You need to make sure you've got a recent JDK available, and if you're running it on BigDataLite VM watch out for this odd problem that I had which was related to classpaths and maniested itself with the error java.lang.NoSuchMethodError: com.fasterxml.jackson.databind.JavaType.isReferenceType()Z.

All being well, you'll now have a Drill prompt:

Java HotSpot(TM) 64-Bit Server VM warning: ignoring option MaxPermSize=512M; support was removed in 8.0  
Aug 09, 2016 5:51:43 AM org.glassfish.jersey.server.ApplicationHandler initialize  
INFO: Initiating Jersey application, version Jersey: 2.8 2014-04-29 01:25:26...  
apache drill 1.7.0  
"say hello to my little drill"
0: jdbc:drill:zk=local>  

From here you can run a simple query to check the version:

0: jdbc:drill:zk=local> SELECT version FROM sys.version;  
+----------+
| version  |
+----------+
| 1.7.0    |
+----------+
1 row selected (0.392 seconds)  

or query one of the built-in sample data sets:

0: jdbc:drill:zk=local> select count(*) from cp.`employee.json`;  
+---------+
| EXPR$0  |
+---------+
| 1155    |
+---------+
1 row selected (0.977 seconds)  

For more examples of Drill, see the tutorials.

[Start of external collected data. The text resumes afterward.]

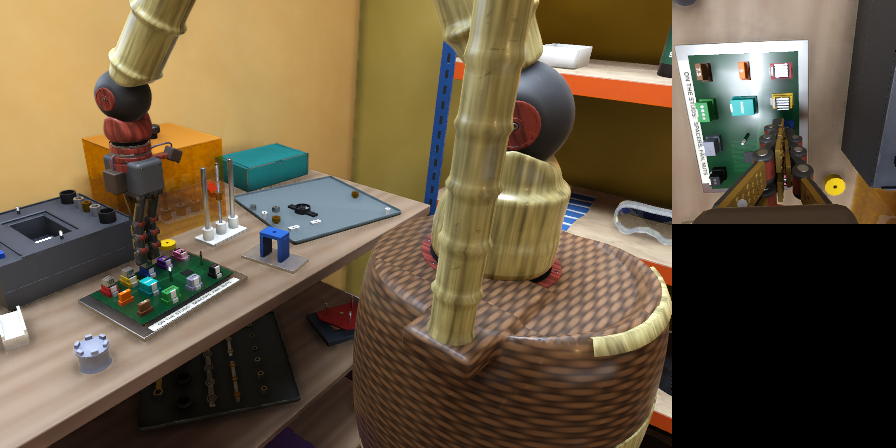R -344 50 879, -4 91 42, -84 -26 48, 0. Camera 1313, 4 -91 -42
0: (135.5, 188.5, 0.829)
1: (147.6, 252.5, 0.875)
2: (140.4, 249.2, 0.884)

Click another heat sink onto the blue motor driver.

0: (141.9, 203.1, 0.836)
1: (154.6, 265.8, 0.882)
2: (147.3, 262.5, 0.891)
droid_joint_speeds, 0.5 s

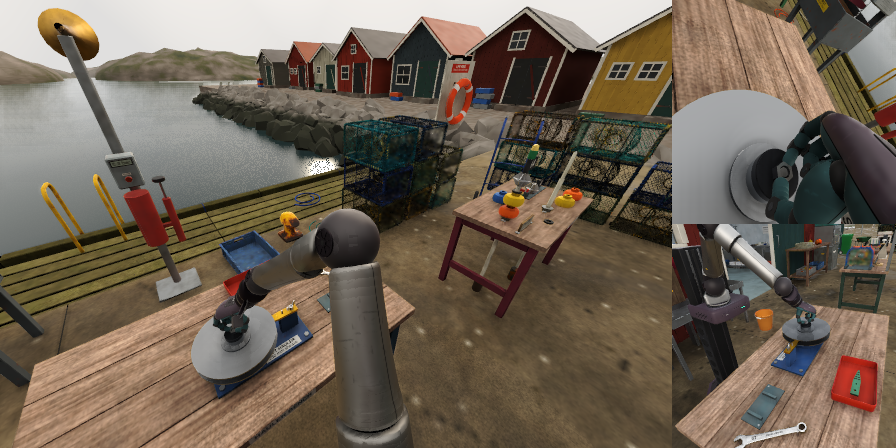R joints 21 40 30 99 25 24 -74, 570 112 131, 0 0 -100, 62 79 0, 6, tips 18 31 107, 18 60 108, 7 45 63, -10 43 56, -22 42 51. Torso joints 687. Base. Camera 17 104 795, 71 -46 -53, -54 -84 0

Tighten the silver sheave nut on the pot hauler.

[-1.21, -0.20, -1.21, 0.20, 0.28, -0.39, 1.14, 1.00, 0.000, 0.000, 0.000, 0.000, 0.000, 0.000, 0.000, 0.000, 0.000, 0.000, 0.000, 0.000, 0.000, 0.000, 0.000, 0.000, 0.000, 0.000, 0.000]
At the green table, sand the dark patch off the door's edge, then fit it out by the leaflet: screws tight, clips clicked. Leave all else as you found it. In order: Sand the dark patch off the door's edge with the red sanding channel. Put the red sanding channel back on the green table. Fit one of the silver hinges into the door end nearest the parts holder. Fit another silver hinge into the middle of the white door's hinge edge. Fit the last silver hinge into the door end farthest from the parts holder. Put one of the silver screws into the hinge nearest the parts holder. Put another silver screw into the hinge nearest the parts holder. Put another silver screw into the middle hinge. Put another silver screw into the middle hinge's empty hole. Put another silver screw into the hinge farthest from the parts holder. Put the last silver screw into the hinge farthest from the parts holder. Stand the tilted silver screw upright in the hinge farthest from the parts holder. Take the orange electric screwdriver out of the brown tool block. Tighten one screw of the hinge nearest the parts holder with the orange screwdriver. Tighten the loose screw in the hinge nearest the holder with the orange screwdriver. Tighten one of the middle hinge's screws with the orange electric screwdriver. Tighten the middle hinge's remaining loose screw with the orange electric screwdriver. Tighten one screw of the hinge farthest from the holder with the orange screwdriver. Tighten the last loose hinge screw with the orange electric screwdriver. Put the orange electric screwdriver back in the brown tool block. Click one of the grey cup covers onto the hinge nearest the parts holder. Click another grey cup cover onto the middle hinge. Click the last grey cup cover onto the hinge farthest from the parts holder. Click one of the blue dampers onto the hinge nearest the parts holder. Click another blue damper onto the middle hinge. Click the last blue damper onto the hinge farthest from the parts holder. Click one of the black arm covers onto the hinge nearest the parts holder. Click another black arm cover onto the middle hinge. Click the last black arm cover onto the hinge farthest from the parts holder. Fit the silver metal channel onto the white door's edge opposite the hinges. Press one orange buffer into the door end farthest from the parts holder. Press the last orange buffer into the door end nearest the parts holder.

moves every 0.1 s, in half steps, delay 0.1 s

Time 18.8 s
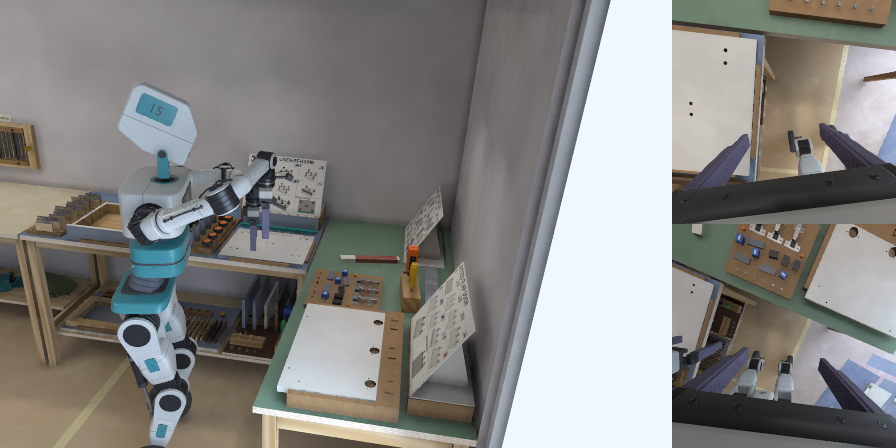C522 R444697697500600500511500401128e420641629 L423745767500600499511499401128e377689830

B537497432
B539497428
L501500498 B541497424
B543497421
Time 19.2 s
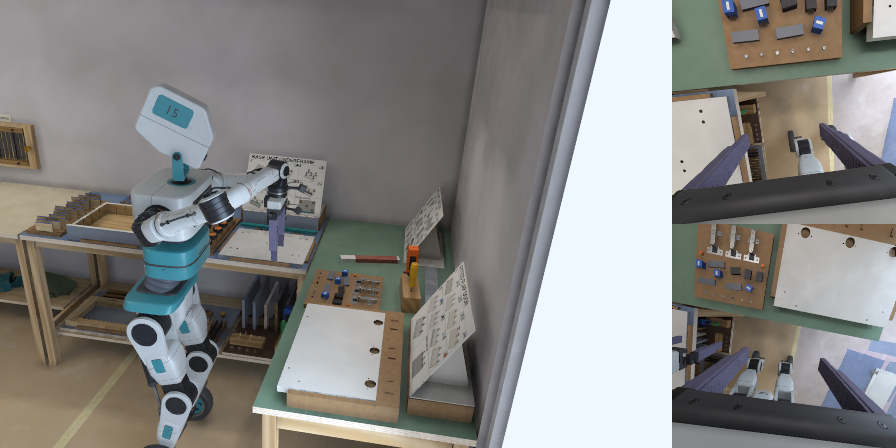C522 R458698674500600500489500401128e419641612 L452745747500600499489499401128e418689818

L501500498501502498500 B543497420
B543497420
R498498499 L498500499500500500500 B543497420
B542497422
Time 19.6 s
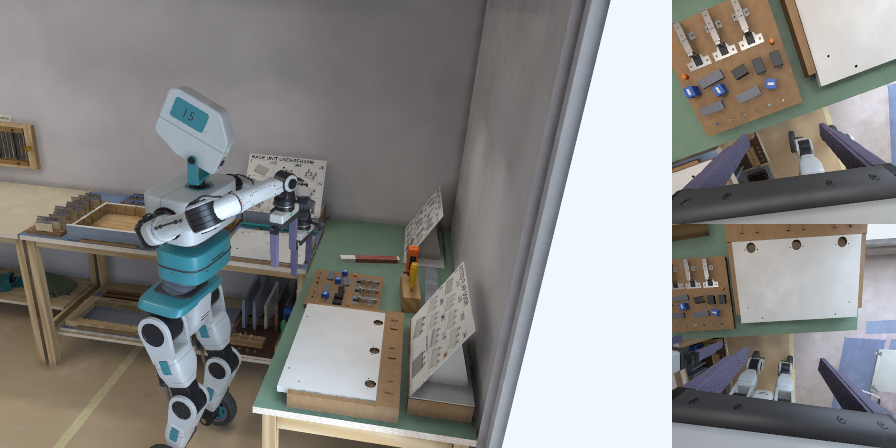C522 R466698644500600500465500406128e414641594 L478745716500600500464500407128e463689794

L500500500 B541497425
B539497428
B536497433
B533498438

Setting up Drill ODBC on Linux with OBIEE

With Drill setup and running locally, let's now install the ODBC driver. This is all on SampleApp v511 / Oracle Linux 6.7.

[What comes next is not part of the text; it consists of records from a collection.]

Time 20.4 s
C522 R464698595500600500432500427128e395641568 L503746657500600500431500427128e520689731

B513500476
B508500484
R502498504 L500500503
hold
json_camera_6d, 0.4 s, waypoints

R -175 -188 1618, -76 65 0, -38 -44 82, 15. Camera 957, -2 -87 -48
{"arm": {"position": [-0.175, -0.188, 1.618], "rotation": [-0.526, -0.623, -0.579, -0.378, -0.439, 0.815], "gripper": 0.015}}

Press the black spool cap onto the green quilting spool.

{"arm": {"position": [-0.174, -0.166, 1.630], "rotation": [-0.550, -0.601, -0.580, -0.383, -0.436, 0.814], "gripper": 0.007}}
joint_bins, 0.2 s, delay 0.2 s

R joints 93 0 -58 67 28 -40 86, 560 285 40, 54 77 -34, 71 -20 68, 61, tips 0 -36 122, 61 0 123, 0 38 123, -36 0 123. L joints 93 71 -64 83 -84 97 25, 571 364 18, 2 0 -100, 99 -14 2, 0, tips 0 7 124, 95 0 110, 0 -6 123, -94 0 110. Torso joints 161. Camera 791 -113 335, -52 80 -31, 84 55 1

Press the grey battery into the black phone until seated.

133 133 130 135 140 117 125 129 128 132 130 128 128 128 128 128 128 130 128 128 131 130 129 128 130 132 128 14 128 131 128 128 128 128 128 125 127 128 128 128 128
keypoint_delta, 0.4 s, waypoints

sudo rpm -i http://package.mapr.com/tools/MapR-ODBC/MapR_Drill/MapRDrill_odbc_v1.2.1.1000/MapRDrillODBC-1.2.1.x86_64.rpm

Next, create the MapR Drill ODBC driver configuration file. A sample one is provided, which you can copy from the default installation path of /opt/mapr/drillodbc/Setup/mapr.drillodbc.ini, or create new. I put it in the default path (~/.mapr.drillodbc.ini).

[Driver]
DisableAsync=0  
DriverManagerEncoding=UTF-16  
ErrorMessagesPath=/opt/mapr/drillodbc/ErrorMessages  
LogLevel=2  
LogPath=/tmp/odbc.mapr  
SwapFilePath=/tmp

ODBCInstLib=libodbcinst.so  

In the above I've changed a few things:

  • The most important is DriverManagerEncoding. If you leave this as the default of UTF-32 OBIEE will crash (SIGSEGV) when you try to query the data in Apache Drill. You can read all about my trials and tribulations trying to figure this out in a separate blog post coming soon.
  • I've set LogLevel to 2 and LogPath to a valid path, so that there's some log files to check if things go wrong
  • Set the ODBCInstLib to libodbcinst.so which matches the built in DataDirect ODBC Driver Manager library file.

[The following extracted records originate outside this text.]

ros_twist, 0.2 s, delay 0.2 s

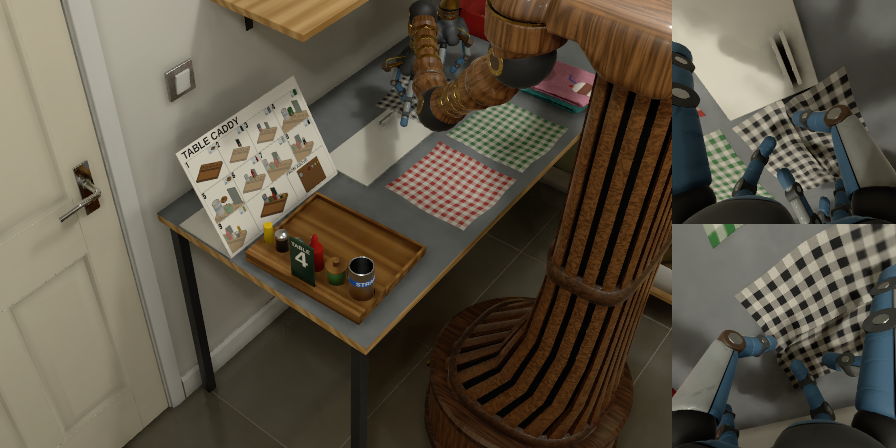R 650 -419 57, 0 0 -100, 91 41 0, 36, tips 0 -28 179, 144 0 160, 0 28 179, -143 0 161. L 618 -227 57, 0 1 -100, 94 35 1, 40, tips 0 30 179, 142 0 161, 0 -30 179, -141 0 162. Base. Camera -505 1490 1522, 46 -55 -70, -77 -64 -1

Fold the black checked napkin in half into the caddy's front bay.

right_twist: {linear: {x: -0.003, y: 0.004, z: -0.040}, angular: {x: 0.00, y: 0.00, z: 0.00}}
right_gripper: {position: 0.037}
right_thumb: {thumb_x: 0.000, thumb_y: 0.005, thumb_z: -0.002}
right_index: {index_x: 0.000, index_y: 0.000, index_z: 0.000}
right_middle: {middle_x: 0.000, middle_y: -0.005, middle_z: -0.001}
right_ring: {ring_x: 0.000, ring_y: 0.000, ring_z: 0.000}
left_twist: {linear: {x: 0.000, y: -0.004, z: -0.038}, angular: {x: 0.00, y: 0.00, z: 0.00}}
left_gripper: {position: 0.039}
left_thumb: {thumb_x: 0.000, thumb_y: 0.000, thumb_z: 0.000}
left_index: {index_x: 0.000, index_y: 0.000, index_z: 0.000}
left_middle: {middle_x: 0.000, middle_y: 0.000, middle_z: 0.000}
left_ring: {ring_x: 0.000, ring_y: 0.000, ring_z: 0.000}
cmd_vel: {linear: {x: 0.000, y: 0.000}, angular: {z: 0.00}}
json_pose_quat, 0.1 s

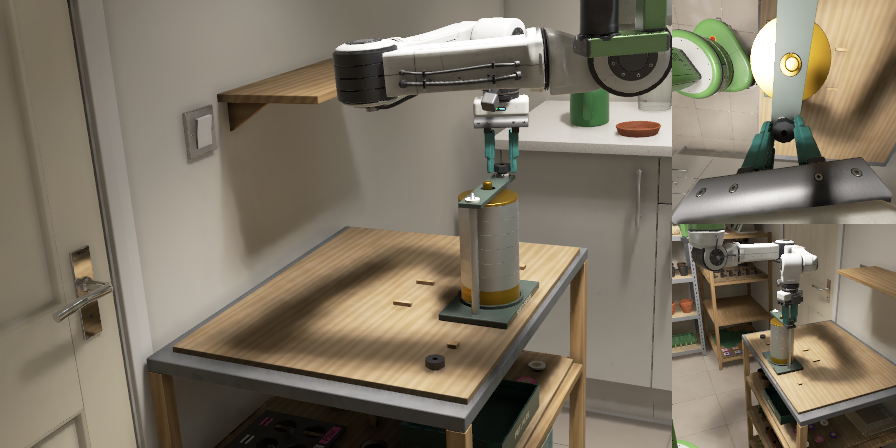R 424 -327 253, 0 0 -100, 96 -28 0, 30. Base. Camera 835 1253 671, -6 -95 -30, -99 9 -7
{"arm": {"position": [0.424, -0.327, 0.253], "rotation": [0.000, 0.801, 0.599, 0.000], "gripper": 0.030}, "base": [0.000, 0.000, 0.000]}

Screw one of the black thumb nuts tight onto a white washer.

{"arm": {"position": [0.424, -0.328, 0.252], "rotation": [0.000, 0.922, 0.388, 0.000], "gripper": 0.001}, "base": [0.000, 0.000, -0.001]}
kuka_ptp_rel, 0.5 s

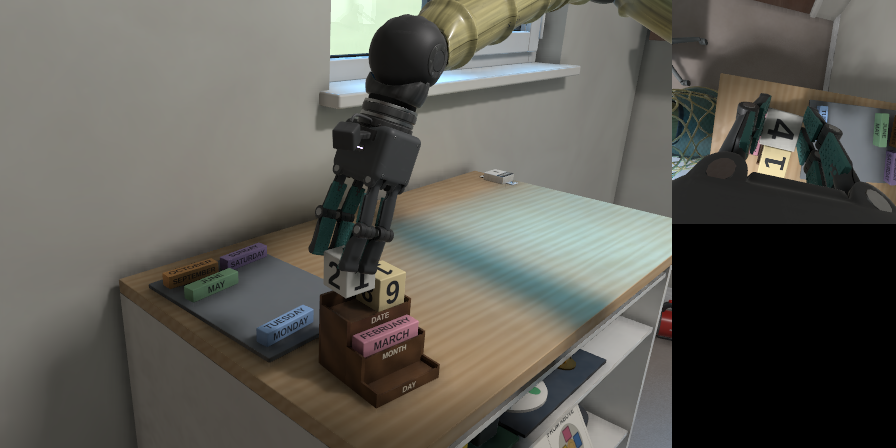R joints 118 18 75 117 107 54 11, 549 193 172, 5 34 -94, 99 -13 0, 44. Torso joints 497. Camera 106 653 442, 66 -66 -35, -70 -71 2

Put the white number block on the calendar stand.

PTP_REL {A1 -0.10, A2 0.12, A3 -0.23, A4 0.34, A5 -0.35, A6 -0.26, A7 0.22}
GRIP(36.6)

Following the documentation, Configuring Database Connections Using Native ODBC Drivers:

  1. Add the necessary environment variables to BI Server. This is done per-component in a .properties file, which for the BI Server (OBIS / nqsserver) is BI_DOMAIN/config/fmwconfig/bienv/obis/obis.properties, so on SampleApp /app/oracle/biee/user_projects/domains/bi/config/fmwconfig/bienv/OBIS/obis.properties. To this file (which in 12.2.1 is empty by default) we add:

    MAPRDRILLINI=/home/oracle/.mapr.drillodbc.ini
    LD_LIBRARY_PATH=/opt/mapr/drillodbc/lib/64
    
  2. Add the Drill DSN to odbc.ini which for OBIEE already exists and is populated with other ODBC configurations. You'll find the file in BI_DOMAIN/config/fmwconfig/bienv/core, which on SampleApp is /app/oracle/biee/user_projects/domains/bi/config/fmwconfig/bienv/core/odbc.ini.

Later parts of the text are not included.